Friday, November 05, 2004 1:56 PM
craig
Game Engine News, Part The Sixth (or something)
So I've been poring over Father Miller's seminal work on MDX, and while the knowledge I'm gathering elates me, at the same time I'm realising that everything I did was.. well, wrong.
So I'm going to start at the beginning again. Not entirely in terms of code, there's a lot I can reuse, but I need to reconsider the design of my game engine.
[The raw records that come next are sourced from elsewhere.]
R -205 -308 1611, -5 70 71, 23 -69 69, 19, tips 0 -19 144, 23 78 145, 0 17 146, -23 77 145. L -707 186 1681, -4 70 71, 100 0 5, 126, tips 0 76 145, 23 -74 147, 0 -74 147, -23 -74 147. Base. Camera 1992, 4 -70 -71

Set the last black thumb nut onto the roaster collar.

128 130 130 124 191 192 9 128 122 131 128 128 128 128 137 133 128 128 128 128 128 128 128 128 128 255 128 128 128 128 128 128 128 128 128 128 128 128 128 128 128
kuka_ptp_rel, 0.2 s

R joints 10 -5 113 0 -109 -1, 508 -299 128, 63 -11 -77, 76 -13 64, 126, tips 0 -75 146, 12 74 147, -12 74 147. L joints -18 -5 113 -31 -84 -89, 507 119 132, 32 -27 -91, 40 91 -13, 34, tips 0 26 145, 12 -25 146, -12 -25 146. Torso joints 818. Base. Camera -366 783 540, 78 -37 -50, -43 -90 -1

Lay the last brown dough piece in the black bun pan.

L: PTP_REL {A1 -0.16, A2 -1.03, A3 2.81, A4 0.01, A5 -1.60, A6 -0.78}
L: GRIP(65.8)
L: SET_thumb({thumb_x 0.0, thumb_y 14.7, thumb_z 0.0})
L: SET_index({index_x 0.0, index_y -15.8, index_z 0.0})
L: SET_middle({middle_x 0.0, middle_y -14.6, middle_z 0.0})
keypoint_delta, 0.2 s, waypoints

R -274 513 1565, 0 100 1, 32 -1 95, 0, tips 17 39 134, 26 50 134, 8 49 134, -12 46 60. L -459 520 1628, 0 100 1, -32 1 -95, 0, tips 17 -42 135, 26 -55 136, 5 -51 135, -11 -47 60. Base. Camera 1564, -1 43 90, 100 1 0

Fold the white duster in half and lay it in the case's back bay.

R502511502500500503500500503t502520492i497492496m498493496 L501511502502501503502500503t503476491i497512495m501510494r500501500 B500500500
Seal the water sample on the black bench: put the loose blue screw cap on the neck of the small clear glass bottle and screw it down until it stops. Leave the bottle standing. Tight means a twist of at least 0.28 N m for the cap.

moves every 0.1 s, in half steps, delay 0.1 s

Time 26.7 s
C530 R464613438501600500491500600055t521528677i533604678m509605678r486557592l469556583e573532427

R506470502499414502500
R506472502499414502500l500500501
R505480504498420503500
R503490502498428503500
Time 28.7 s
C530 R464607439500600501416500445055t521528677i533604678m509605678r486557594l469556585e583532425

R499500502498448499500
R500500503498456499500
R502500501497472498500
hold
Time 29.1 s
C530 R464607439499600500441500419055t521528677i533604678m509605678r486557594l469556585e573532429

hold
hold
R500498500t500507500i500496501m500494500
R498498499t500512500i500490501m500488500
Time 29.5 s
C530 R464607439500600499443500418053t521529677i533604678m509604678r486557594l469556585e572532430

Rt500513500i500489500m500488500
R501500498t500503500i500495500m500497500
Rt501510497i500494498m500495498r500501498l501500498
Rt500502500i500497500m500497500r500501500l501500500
Something like index buffers, of which I knew nothing, suddenly sheds a new light on things.
At the moment, and these thoughts change form every 30 minutes or so, I'm basically faced with two possibilities:
- I continue on in the same vein that I was, using no projection or view matrices and no 3D lighting, to build the isometric tile engine. If I do it like this I'll have to continue with the light map idea for lighting, which is fine since I'm using a traditional 2D approach, but I'll have to throw away all the depth buffer code I wrote, since I now understand why it wasn't working. If I take this option I also should consider whether I even need to use a 3D rendered landscape in the first place - it may simply be more practical to render all the landscape tiles and map objects as sprites on the game surface.
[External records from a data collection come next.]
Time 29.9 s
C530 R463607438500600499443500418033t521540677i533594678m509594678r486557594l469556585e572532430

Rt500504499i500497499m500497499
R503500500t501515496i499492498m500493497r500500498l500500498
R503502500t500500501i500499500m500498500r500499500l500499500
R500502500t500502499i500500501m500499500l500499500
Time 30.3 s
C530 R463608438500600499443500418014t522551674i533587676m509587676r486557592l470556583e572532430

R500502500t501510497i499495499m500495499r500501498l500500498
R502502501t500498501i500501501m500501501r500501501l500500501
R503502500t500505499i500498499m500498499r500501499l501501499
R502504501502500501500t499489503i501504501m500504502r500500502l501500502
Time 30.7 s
- I re-architect the engine entirely. I use a proper 3D viewing fulstrum, with a view and projection matrix, and proper Z-buffering. I can still use sprites for the map objects and characters and such, but will have the advantage (I hope) that if implemented as billboards this approach will make the game surface scale. I really like that. It also means that I could potentially use proper 3D lighting effects for ambient and positional lights, which would be wicked - although I'm not sure how those would affect the sprites.
At the moment I'm leaning towards the second approach, mainly because it seems the more interesting - the first option I think would be far easier to implement, but I may as well use DirectDraw if I'm going to do that (except for the light map - since that relies on alpha blending, which DirectDraw does not support). With the second approach I could even at some point replace my sprites with proper 3D models, if I so wished. (And somehow magically became a 3D artist. Hey, it could happen; I magically one day became a C# programmer. Well, it wasn't really quite that simple, but I'm getting side-tracked again.)
So hopefully this weekend the work will begin. I'm going to start the Game Engine ProjectTM properly this time, in the same way as I would with any other software project: there will be much scribbling of unrecognisable object models on bits of paper, smoking of cigarettes, and incoherent mumbling. There might also be beer, and very possibly some salty snacks. I have a very strict tried and tested project planning approach.
But at least I have a goal, and a clearer idea of what I want to achieve, which is a start I suppose. Wish me luck.